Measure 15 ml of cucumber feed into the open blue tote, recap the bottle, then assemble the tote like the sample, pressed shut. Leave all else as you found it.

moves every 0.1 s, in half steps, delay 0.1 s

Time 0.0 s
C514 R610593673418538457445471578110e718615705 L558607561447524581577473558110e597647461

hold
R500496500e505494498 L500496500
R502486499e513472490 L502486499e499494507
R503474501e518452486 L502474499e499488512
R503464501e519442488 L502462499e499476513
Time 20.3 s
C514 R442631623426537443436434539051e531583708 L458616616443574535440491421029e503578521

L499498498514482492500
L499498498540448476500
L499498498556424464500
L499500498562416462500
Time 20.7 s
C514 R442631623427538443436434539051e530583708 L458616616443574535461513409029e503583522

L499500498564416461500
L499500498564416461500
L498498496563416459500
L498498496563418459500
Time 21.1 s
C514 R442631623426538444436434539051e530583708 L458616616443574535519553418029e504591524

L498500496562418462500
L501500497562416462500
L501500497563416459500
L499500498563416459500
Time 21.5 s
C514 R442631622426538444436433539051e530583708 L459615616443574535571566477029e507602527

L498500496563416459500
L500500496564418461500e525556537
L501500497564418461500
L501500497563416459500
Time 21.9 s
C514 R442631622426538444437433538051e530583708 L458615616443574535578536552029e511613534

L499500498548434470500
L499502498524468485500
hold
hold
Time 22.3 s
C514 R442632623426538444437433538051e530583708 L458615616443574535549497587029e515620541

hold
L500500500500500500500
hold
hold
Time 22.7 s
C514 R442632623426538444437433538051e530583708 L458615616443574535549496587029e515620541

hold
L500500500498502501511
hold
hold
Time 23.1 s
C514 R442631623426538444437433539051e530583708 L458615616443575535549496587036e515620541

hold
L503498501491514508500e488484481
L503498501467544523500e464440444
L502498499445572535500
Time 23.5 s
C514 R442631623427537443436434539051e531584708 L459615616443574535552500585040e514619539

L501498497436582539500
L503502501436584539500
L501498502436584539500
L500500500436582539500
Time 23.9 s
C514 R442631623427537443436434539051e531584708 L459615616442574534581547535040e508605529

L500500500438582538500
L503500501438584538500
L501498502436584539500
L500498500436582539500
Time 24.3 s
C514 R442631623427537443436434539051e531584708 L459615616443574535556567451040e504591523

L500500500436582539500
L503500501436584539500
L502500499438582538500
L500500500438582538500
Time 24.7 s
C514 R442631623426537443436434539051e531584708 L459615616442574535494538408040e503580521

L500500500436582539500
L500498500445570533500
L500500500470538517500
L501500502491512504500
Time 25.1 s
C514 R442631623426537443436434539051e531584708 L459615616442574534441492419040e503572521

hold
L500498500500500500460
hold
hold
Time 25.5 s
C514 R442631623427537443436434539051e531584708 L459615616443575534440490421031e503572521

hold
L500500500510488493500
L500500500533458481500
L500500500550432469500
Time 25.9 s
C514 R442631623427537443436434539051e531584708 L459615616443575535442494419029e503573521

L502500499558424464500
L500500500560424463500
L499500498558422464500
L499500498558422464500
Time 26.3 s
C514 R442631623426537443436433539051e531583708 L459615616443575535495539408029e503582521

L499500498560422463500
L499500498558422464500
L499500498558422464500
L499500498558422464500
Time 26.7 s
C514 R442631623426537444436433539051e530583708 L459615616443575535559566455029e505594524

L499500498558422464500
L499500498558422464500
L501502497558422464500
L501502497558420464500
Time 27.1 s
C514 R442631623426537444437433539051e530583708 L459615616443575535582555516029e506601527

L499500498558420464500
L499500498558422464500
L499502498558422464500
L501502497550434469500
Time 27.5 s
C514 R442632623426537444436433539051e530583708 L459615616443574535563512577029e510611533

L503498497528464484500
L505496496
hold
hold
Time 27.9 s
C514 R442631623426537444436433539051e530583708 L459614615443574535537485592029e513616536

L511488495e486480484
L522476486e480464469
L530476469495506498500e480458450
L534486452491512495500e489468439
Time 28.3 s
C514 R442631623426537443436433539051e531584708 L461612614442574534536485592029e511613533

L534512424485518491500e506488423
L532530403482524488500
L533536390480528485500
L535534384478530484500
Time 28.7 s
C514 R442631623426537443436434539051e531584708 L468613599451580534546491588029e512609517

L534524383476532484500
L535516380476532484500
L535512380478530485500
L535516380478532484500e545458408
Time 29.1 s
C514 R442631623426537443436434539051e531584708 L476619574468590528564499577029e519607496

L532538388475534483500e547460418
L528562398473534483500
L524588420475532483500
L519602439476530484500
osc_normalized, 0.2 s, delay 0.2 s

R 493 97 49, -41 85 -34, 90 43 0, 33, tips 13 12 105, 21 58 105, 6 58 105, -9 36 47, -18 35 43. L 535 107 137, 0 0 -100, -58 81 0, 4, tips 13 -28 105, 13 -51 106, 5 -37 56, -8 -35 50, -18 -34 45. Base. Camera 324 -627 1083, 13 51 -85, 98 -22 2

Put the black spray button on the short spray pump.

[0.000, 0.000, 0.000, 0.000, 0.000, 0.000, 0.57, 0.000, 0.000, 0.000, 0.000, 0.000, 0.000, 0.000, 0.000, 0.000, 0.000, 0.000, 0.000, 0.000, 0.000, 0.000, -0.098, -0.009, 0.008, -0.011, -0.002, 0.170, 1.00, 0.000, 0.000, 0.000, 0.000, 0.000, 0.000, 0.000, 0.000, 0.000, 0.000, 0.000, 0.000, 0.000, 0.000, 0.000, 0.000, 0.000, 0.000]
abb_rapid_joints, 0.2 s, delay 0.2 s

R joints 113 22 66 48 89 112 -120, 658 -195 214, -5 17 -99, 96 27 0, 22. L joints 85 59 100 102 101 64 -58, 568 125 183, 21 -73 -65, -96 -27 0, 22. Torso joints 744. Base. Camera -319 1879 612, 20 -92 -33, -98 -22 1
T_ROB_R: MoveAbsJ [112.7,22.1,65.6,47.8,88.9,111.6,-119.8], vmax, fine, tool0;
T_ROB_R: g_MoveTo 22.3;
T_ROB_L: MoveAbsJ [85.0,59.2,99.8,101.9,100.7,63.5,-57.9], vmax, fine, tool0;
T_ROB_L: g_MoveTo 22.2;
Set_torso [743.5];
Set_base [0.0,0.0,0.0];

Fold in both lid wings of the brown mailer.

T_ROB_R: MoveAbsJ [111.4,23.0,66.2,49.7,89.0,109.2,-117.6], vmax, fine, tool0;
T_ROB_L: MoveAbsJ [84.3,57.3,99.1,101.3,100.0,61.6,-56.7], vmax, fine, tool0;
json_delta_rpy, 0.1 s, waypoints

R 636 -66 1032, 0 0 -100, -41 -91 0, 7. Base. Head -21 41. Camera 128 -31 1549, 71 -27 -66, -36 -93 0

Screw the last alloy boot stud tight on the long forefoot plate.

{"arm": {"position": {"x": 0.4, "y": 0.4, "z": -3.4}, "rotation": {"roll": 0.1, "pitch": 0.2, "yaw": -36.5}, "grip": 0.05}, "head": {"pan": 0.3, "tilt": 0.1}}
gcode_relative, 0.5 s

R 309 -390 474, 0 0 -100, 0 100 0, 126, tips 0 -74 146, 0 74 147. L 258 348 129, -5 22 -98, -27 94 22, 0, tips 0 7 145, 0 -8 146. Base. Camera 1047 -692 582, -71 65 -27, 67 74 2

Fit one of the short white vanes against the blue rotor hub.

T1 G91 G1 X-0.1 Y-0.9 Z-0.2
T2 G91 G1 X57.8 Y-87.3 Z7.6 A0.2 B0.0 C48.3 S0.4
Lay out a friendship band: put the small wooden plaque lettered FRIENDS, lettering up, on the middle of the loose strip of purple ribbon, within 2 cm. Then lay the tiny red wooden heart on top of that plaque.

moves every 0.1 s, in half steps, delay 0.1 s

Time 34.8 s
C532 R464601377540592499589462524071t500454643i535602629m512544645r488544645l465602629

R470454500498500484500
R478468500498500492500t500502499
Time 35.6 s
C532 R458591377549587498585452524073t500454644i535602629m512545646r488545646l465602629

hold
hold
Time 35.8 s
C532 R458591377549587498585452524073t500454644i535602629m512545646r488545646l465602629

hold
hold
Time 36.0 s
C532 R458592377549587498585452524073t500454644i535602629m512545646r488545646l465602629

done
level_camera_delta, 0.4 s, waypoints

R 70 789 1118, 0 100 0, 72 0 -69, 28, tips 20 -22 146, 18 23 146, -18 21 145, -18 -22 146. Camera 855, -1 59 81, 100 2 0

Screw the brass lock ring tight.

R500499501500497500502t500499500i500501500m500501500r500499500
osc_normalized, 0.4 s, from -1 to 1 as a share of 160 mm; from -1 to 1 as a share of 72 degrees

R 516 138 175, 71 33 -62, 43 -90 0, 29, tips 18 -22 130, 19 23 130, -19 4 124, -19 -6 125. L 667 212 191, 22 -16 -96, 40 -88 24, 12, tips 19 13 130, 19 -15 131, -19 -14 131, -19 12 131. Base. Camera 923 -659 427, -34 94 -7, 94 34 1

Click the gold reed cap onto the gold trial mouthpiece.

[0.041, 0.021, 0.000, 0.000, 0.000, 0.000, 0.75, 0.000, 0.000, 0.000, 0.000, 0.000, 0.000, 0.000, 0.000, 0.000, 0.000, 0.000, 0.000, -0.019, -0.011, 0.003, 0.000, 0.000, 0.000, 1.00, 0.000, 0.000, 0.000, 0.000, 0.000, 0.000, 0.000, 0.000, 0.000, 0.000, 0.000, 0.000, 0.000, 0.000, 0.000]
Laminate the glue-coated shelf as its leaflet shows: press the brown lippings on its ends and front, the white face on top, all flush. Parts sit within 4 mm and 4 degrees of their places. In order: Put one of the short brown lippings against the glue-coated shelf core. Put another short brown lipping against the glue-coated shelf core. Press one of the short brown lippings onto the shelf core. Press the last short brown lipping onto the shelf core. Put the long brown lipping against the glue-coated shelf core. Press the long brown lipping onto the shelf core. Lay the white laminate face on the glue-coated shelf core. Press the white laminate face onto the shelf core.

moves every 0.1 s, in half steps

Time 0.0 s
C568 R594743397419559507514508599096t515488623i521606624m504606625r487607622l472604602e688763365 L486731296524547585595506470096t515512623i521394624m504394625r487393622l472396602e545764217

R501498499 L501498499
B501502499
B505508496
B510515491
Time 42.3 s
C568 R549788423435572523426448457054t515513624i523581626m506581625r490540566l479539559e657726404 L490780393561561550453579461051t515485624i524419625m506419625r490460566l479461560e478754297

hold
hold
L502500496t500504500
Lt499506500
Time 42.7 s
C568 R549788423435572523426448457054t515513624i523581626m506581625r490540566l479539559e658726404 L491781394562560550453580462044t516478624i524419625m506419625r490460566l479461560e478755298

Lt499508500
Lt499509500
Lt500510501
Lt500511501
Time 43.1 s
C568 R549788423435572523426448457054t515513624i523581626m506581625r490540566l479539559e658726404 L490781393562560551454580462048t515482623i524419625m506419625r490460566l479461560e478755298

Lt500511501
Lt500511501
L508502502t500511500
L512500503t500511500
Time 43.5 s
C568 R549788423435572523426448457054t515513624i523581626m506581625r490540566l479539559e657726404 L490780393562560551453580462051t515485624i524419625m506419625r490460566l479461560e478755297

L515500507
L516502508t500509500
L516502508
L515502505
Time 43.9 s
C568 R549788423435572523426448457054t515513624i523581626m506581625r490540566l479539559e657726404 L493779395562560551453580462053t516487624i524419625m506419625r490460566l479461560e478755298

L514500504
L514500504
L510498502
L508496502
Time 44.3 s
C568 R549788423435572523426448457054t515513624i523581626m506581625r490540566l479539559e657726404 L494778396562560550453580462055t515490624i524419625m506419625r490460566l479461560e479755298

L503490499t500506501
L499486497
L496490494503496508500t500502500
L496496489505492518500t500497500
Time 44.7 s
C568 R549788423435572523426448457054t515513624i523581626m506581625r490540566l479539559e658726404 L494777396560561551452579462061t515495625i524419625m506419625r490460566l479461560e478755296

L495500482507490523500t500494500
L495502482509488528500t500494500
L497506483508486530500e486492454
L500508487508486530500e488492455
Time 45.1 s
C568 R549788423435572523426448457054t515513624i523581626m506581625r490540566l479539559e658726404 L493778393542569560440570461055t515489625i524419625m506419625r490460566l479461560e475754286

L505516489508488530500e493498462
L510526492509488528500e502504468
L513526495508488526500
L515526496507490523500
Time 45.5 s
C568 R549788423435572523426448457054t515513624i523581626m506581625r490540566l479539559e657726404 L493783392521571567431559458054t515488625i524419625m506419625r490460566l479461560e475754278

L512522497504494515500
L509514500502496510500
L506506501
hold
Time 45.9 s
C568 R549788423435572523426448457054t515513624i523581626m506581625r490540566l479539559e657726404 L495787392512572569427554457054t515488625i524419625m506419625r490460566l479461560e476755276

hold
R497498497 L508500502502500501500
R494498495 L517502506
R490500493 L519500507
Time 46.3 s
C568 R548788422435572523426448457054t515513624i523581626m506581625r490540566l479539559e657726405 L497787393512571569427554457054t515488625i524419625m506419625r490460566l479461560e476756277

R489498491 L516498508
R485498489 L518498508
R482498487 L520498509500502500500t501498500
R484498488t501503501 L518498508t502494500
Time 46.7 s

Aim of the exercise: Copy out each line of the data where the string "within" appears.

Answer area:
Lay out a friendship band: put the small wooden plaque lettered FRIENDS, lettering up, on the middle of the loose strip of purple ribbon, within 2 cm. Then lay the tiny red wooden heart on top of that plaque.
Laminate the glue-coated shelf as its leaflet shows: press the brown lippings on its ends and front, the white face on top, all flush. Parts sit within 4 mm and 4 degrees of their places. In order: Put one of the short brown lippings against the glue-coated shelf core. Put another short brown lipping against the glue-coated shelf core. Press one of the short brown lippings onto the shelf core. Press the last short brown lipping onto the shelf core. Put the long brown lipping against the glue-coated shelf core. Press the long brown lipping onto the shelf core. Lay the white laminate face on the glue-coated shelf core. Press the white laminate face onto the shelf core.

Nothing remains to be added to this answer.